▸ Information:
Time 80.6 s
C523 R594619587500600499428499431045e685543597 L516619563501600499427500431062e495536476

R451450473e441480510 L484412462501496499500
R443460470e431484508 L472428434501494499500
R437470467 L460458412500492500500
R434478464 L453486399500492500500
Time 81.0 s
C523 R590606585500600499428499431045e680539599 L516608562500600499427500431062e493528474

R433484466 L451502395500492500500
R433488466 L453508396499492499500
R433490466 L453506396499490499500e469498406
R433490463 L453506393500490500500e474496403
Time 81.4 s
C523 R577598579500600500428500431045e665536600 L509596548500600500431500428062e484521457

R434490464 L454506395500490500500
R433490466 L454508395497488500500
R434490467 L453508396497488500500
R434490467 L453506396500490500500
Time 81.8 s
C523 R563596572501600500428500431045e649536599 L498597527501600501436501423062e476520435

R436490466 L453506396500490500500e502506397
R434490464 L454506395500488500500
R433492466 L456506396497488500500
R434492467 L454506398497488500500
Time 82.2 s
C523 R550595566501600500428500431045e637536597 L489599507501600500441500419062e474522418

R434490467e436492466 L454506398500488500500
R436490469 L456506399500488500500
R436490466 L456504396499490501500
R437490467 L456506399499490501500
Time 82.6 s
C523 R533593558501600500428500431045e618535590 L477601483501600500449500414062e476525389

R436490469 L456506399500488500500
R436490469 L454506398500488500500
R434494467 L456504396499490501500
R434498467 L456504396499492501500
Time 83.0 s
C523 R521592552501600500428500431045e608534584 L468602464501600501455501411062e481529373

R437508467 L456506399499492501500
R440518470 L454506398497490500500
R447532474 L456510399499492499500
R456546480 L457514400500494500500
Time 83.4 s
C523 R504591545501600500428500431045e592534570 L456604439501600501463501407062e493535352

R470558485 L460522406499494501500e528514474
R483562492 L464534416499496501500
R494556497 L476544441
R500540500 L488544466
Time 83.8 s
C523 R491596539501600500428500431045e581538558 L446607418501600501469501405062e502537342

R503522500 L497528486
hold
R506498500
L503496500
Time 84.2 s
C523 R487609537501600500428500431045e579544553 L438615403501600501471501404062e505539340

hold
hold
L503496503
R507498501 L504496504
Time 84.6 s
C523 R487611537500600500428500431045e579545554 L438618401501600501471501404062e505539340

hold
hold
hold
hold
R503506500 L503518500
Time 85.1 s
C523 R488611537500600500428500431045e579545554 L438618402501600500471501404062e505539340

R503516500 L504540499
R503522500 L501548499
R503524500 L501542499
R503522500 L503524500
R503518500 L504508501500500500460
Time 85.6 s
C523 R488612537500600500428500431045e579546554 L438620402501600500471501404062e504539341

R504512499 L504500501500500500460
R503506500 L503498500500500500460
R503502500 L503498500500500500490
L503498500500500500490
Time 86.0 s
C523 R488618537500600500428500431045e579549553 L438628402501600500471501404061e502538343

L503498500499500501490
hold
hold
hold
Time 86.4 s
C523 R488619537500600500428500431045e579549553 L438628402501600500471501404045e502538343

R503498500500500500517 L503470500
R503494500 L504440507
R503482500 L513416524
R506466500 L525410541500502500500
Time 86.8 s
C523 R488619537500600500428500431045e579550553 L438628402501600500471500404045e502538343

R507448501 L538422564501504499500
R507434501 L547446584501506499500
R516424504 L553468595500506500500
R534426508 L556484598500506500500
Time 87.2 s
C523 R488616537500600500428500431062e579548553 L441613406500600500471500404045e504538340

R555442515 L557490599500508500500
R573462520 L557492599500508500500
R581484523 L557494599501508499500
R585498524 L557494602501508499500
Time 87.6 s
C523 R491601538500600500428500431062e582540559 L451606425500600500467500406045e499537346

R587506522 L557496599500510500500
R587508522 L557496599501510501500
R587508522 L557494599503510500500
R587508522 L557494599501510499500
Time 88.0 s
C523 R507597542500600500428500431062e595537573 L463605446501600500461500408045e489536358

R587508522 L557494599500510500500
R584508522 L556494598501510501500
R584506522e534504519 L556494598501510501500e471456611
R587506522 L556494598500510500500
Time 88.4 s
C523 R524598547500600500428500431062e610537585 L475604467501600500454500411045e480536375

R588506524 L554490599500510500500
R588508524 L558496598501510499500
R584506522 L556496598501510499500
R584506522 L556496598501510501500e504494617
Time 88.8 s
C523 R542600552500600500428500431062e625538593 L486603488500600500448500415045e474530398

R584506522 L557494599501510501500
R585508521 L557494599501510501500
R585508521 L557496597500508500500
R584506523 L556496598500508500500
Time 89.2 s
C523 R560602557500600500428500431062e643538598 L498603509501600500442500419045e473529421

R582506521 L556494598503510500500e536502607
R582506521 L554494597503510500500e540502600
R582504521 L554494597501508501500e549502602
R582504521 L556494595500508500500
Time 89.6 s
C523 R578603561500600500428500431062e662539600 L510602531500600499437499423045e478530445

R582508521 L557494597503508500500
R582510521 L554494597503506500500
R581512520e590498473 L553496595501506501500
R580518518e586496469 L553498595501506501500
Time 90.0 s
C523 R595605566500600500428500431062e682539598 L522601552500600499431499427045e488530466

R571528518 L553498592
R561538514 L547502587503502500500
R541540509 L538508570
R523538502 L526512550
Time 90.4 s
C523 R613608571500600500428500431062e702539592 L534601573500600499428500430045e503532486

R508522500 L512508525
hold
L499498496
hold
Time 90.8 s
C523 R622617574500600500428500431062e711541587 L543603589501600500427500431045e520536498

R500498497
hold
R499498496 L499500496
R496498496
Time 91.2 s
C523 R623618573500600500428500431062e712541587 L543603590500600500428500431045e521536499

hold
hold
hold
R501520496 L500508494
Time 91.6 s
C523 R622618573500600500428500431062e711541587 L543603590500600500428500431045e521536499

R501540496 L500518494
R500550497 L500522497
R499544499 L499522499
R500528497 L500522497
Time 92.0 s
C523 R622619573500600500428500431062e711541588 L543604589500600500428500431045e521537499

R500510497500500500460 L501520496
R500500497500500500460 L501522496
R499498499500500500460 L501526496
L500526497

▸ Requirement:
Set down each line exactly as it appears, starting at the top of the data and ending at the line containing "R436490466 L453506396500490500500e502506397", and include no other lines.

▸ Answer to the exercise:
Time 80.6 s
C523 R594619587500600499428499431045e685543597 L516619563501600499427500431062e495536476

R451450473e441480510 L484412462501496499500
R443460470e431484508 L472428434501494499500
R437470467 L460458412500492500500
R434478464 L453486399500492500500
Time 81.0 s
C523 R590606585500600499428499431045e680539599 L516608562500600499427500431062e493528474

R433484466 L451502395500492500500
R433488466 L453508396499492499500
R433490466 L453506396499490499500e469498406
R433490463 L453506393500490500500e474496403
Time 81.4 s
C523 R577598579500600500428500431045e665536600 L509596548500600500431500428062e484521457

R434490464 L454506395500490500500
R433490466 L454508395497488500500
R434490467 L453508396497488500500
R434490467 L453506396500490500500
Time 81.8 s
C523 R563596572501600500428500431045e649536599 L498597527501600501436501423062e476520435

R436490466 L453506396500490500500e502506397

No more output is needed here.